Is your business going bankrupt?

Problem Introduction

Going bankrupt is never something that many want for a business. Trying to gain insight from businesses that have gone bankrupt is what this analysis is all about. Trying to help other businesses with avoiding the same trends noticed from a dataset found from Kaggle is the main goal of this article.

This dataset highlights data taken from the Taiwan Economic Journal from 1999 to 2009, and was gathered by a Chih-Fong Tsai and Deron Liang from University in Taiwan. The dataset was published by Kaggle user fedesoriano. According to the dataset’s tasks, the main goal is to maximize the F1-Score, but more about that in the metrics section of this blog.

The main problem to solve is to identify companies that are in the process of going bankrupt or actively going bankrupt. This problem can be extended to helping find the factors that contribute to a company going bankrupt. This is done by doing a few iterations on the dataset and adjusting some features from normal space to log normal space because of the range of values in the distribution of the data.

There are five models that use the dataset through each iteration, and their results are tracked. The models used are Logistic Regression, Decision Tree, Random Forest, XGBoost, and Support Vector Machine (SVM). After each iteration the F1 score for each model was compared and analyzed alone with the features with the highest scored weight.

The metric that we want to maximize is F1 score. This metric is established in the problem definition but also clear based on the distribution of the classifications targeted feature as noted in Figure 1.

The formula for F1 Score is:

F1_Score = 2 * ((precision * recall) / (precision + recall))

where Precision and Recall are defined as:

Precision = true positives /(true positives + false positives)

Recall = true positives / (true positives + false negatives)

Accuracy doesn’t make much sense in this case because if the model classified all values as not bankrupt, then it would receive a 97% accuracy. Thus, the recall or F1 score metric makes more sense because the goal is to allow people to be aware that they might be at risk for losing their business even if they are not. The analysis will be going with the initial ask of analyzing F1 Score, because we do want to have our final answers have precision as well.

Figure 1: Distribution for the Bankrupt feature

Data Exploration/ Data Visualizations

The dataset contains 95 features that are all of type integer or double.
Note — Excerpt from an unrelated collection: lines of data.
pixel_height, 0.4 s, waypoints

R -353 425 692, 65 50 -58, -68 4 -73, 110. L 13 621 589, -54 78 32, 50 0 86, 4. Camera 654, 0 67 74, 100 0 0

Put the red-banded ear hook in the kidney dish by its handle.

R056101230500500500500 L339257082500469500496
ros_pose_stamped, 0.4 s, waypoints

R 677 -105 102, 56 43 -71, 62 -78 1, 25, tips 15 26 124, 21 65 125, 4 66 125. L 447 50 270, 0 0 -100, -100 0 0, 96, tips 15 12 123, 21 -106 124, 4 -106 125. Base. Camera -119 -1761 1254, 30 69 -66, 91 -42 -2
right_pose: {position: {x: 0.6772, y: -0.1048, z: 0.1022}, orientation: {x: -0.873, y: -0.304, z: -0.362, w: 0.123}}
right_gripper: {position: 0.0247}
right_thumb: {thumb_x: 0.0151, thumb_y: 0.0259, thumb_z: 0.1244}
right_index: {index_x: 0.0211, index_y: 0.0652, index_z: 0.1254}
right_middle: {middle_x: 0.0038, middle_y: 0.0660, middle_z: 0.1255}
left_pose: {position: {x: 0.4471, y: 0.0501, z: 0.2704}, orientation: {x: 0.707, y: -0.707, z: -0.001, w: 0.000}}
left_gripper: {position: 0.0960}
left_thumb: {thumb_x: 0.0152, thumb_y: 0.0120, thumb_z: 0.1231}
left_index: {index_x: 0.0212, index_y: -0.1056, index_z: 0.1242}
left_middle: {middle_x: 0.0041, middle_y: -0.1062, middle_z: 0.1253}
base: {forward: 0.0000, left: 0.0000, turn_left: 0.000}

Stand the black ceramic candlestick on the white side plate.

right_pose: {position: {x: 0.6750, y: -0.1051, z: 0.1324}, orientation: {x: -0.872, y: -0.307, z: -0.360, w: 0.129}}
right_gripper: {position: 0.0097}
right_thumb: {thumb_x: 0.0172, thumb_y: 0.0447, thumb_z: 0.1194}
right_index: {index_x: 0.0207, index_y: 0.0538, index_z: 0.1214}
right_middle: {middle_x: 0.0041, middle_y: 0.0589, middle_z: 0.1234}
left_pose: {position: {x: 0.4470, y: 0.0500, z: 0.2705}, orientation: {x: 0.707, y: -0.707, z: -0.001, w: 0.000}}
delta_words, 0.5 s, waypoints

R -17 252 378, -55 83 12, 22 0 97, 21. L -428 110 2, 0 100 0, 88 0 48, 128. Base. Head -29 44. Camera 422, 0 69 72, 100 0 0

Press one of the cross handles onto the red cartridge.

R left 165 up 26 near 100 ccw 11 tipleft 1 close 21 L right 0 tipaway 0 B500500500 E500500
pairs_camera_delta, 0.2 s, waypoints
This makes changing and analyzing the data fairly straight forward. As far as changing the dataset for modeling. This isn’t an issue in terms of data type, but there are likely features that don’t add anything to the dataset or have any bearing on the feature . However, analyzing the distributions and adjusting these values to appeal to other model types will be the best way to iterate on this dataset.

Starting off analyzing features that have very little or no variation in the data, and dropping any columns with only one value. One column fit this description and that was Net Income. The next step was to view a heatmap plot of the features, and look at the features that have a high correlation to the “Bankrupt?” feature. The resulting heatmap is shown in Figure 2.

Figure 2: Heatmap for all of the features in the dataset.

This visual shows us a few interesting features in the dataset that have a high correlation to bankruptcy. So having a closer look at those features could product some more insights into our dataset. The box and whisker plots, shown in Figure 3, highlight some interesting insights for these specific features

Figure 3: Box and Whisker plots for each of the interesting features

Interesting to see so many outliers from the box plot for these features. Also how a lot of features are continuous and on the scale from 0 to 1. That is a common aspect of each of these features, and for a lot of analyzed features outside of these features.

The final thing to think about is the distribution for these datasets. As adjusting those distributions to something that would be useful and not weight down or skew the datasets would be useful for various iterations. One of the features that fit this was the feature for Total Asset Growth Rate (Figure 4).

Figure 4: Distribution of the Total Asset Growth Rate feature from the dataset.

This distribution has a plethora of values between 0 and .001, 760 to be exact. The distribution is interesting because it looks like a normal distribution other than this exceedingly high value count between 0 and .001.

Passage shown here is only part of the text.